Does the extra "cp /dev/null stdout.log" make any difference?
0
 
jhartzenCommented:
No.
0
 
jhartzenCommented:
Or rather: Yes:  It is extra wasted work.
0
 
TintinCommented:
To clear a file, the quickest way is

>file

or

mv file /dev/null

0
 
NukfrorCommented:
mv file /dev/null ??!!??  NOT !!!!

If run as a non-root user, you'll get a permission error.  If you run that as root, the stability of you system will be at risk - DON'T DO THAT - use ">file" or "cp /dev/null file".

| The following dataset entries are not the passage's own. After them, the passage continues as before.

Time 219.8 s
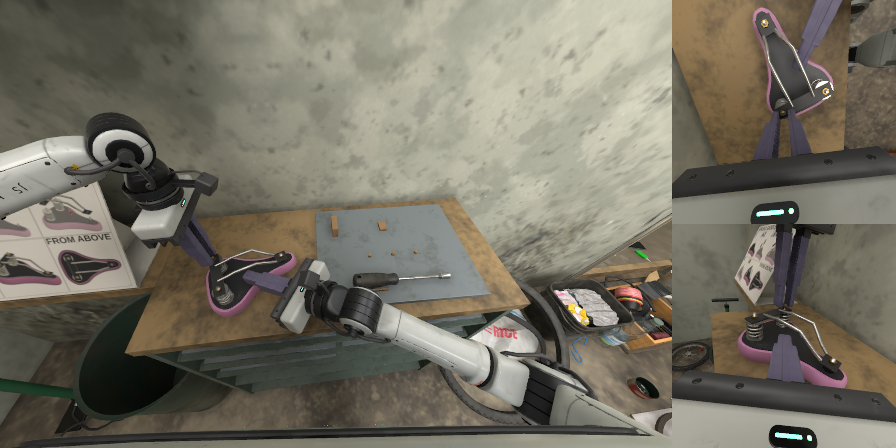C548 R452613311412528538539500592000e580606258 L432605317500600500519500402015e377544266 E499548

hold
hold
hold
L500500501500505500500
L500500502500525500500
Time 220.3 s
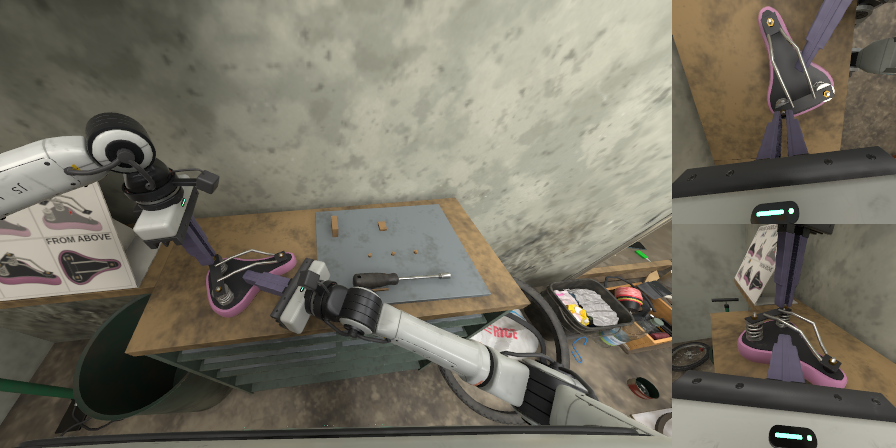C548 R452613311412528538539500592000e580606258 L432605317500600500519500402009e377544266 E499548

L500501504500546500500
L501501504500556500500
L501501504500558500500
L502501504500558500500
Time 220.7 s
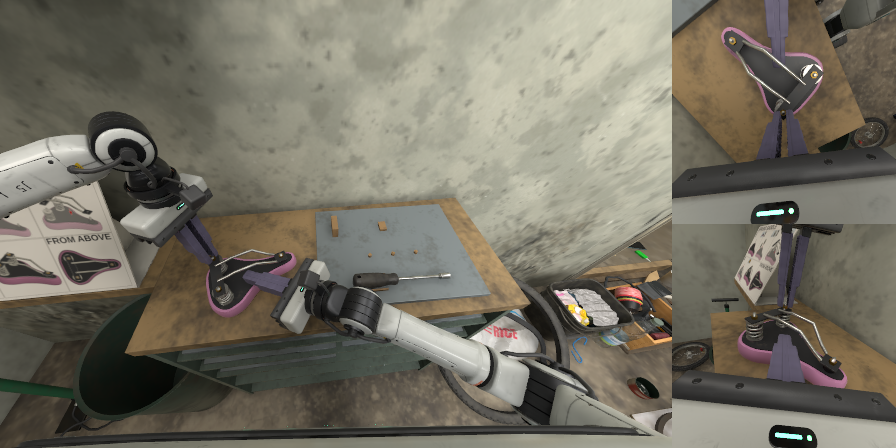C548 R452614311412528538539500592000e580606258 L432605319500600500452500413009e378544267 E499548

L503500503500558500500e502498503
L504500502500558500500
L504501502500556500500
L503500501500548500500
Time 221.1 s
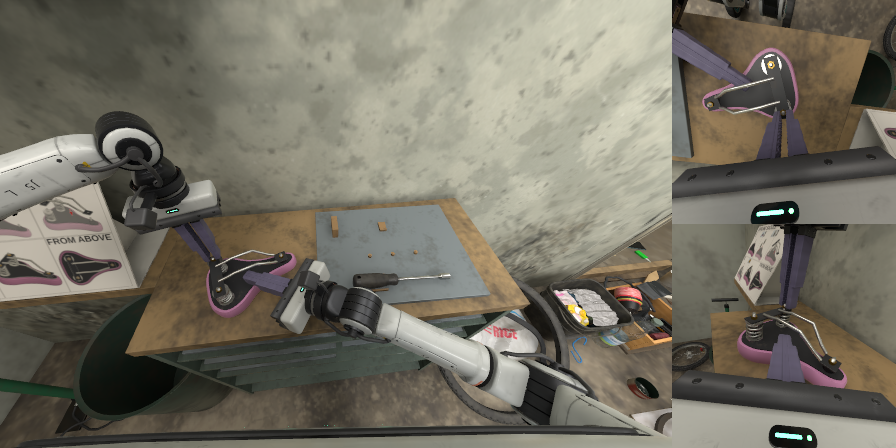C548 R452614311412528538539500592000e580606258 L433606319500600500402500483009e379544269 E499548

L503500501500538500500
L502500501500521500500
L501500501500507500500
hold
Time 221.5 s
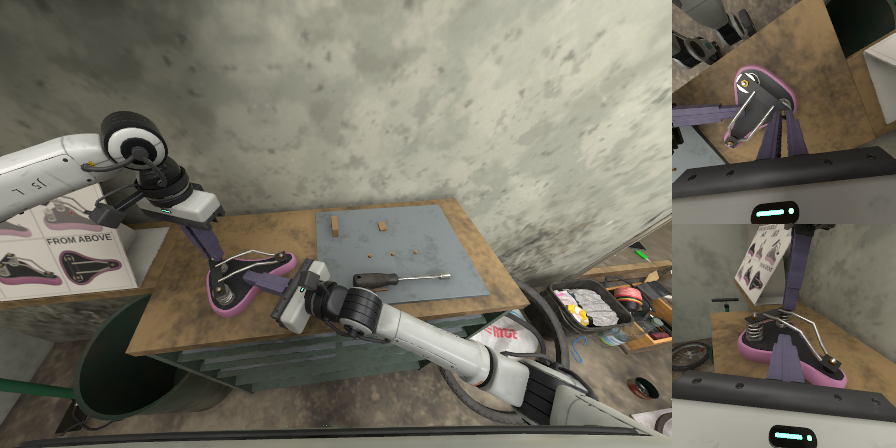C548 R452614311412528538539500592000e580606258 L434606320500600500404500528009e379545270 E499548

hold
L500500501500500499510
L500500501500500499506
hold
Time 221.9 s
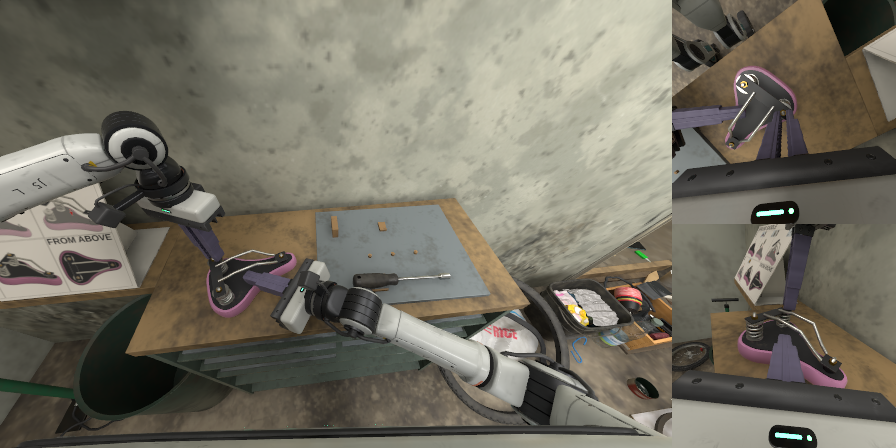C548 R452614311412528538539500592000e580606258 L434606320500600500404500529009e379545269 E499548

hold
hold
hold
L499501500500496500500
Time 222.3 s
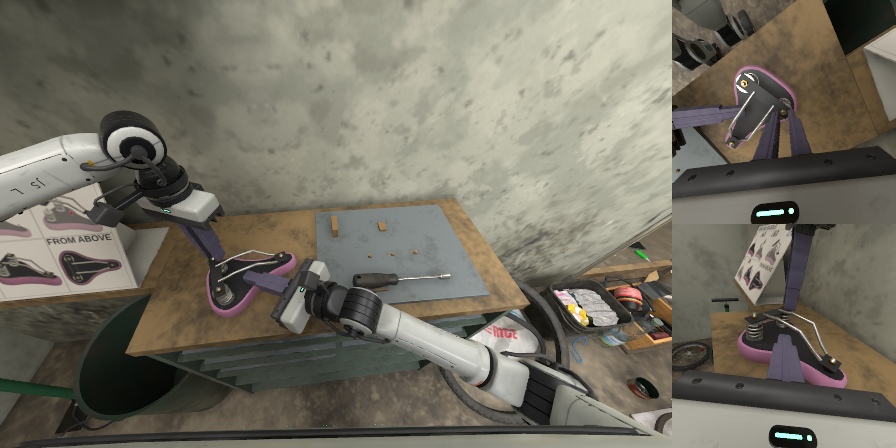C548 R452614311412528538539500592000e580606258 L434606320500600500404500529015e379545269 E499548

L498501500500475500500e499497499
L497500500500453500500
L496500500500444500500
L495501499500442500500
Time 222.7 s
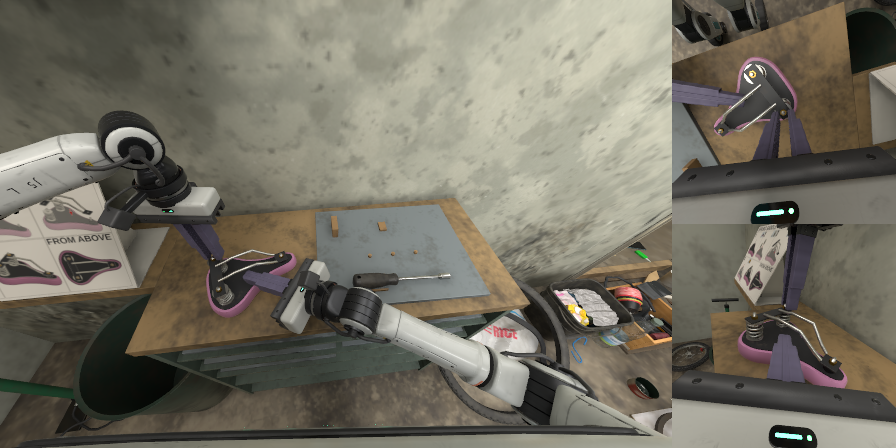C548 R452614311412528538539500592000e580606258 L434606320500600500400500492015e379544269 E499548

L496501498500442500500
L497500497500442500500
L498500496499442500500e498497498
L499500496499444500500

Yep, ">file" or "cp /dev/null file" are the quickest ways - but they don't always work how you expect depending on how the log file is being written to.  See my previous post.
0
 
TintinCommented:
Sorry, my brain was on holiday.

I meant

cp /dev/null file

0
 
jhartzenCommented:
The point is if you are about to write to a file, ie using
echo "some text" > file
this will trunkate the file and write the text in one command.  Doing extra work to first trunkate the file is wasted, irrespective of how efficient it is.  Worse, you have just added some extra event whereby messages to the log from the Java-program could be overwritten, eg between the truncate and the echo command is executed.

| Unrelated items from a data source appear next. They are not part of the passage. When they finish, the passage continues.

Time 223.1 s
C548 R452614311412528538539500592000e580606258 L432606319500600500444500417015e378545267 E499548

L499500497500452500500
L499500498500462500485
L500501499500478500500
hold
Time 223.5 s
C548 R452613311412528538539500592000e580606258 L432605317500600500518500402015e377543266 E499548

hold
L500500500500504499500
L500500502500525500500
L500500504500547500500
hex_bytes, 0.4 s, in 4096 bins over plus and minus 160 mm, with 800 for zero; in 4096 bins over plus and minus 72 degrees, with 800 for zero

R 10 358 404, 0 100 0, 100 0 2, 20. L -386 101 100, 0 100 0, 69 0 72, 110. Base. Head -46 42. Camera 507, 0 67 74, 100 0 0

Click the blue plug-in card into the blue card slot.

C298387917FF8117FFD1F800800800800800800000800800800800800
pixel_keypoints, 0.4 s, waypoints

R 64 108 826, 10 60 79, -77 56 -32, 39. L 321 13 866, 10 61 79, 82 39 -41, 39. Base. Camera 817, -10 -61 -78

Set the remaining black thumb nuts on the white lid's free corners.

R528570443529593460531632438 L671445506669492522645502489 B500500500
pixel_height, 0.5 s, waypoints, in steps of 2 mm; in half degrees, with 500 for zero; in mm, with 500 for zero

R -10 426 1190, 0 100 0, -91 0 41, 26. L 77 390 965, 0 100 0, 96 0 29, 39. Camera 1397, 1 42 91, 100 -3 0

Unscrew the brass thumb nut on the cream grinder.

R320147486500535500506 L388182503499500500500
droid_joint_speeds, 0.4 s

The only real solution here is to write a program which will manage the log files.  A script could do it, eg:
#!/bin/bash
# This script is a "stdin_log_handler"
# Courtesy J Hartzenberg
# Usage: Pipe logging output into this file.  Specify printf mask for log name on command-line, containing
#     five times the "%s" substitutor, for YEAR, MONTH, DAY, HOUR and MINUTE, eg
#
#   mYJavaProg | stdin_log_handler /var/log/myJavaProg.%s-%s-%s-%s:%s.log
#
# Disclaimer A: This script is in serious need of error condition handling
# Disclaimer B: This script was tested on linux (hence using bash, It should with with ksh too)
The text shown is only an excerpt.